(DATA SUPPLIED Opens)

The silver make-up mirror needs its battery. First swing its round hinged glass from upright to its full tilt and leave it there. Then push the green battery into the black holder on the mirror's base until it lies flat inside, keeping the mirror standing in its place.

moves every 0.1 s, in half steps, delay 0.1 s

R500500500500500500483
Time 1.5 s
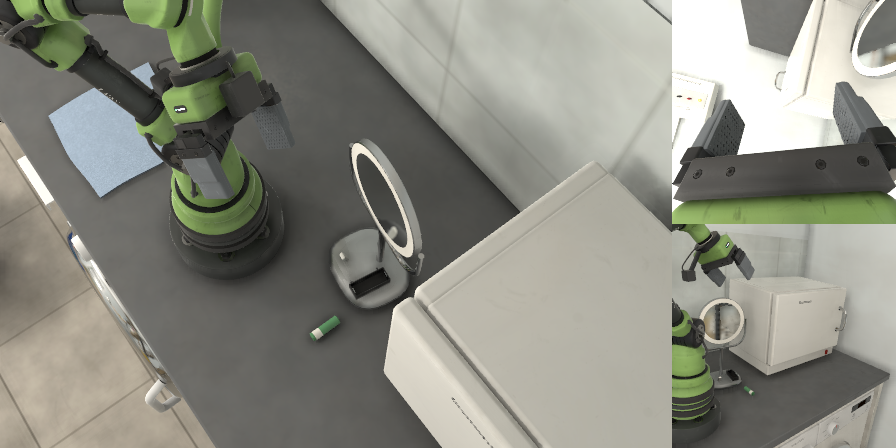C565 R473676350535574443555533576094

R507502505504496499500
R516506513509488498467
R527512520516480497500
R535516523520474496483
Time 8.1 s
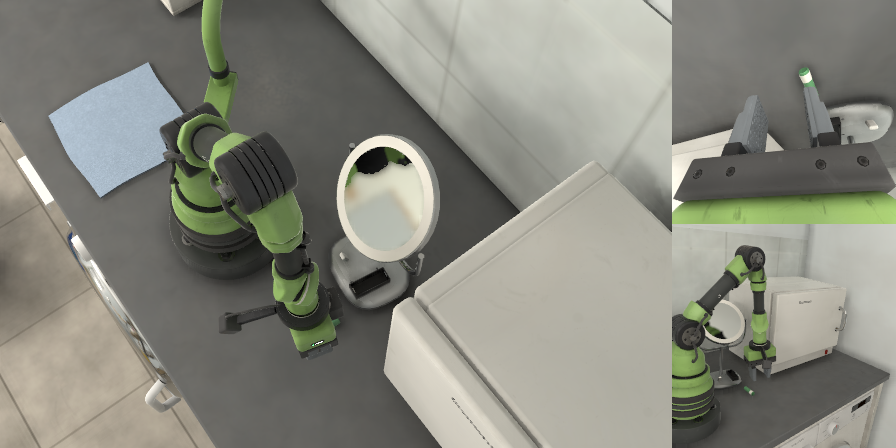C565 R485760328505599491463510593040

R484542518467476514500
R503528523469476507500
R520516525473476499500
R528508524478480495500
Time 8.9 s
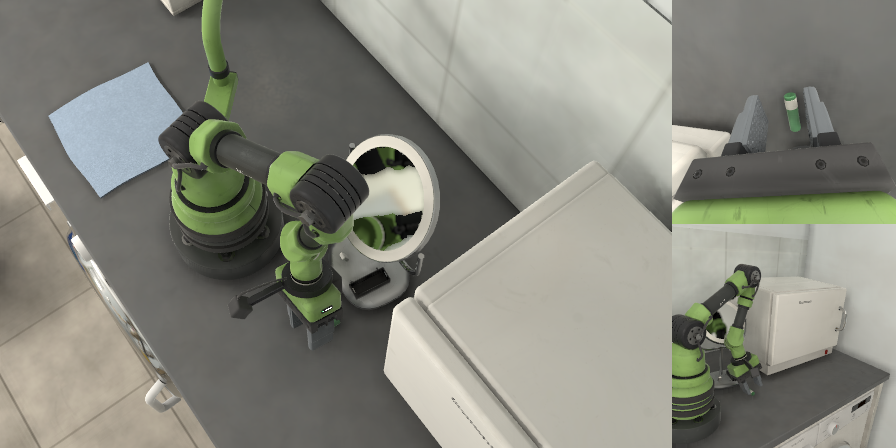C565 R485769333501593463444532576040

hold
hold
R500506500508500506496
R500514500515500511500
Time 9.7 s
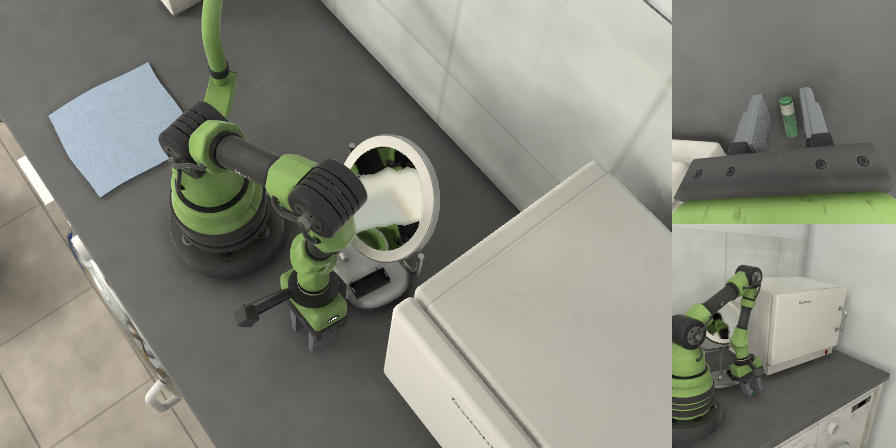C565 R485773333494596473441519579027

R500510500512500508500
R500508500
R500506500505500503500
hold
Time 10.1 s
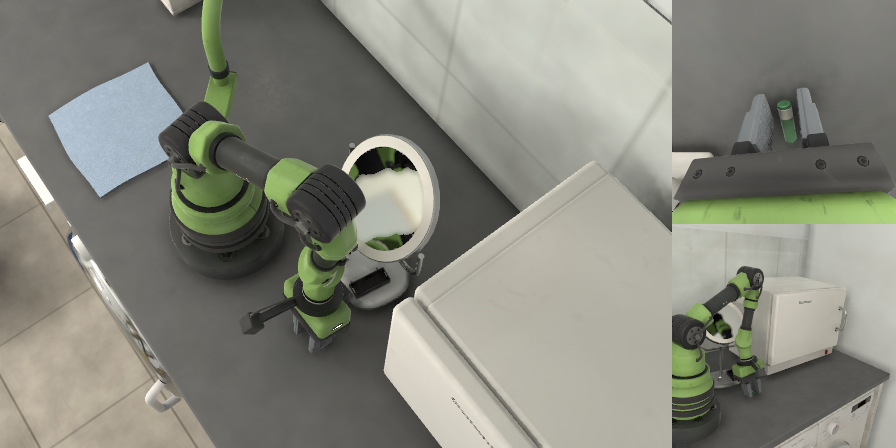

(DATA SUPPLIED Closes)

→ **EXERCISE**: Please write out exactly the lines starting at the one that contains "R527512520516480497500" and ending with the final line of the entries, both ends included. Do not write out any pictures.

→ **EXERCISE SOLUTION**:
R527512520516480497500
R535516523520474496483
Time 8.1 s
C565 R485760328505599491463510593040

R484542518467476514500
R503528523469476507500
R520516525473476499500
R528508524478480495500
Time 8.9 s
C565 R485769333501593463444532576040

hold
hold
R500506500508500506496
R500514500515500511500
Time 9.7 s
C565 R485773333494596473441519579027

R500510500512500508500
R500508500
R500506500505500503500
hold
Time 10.1 s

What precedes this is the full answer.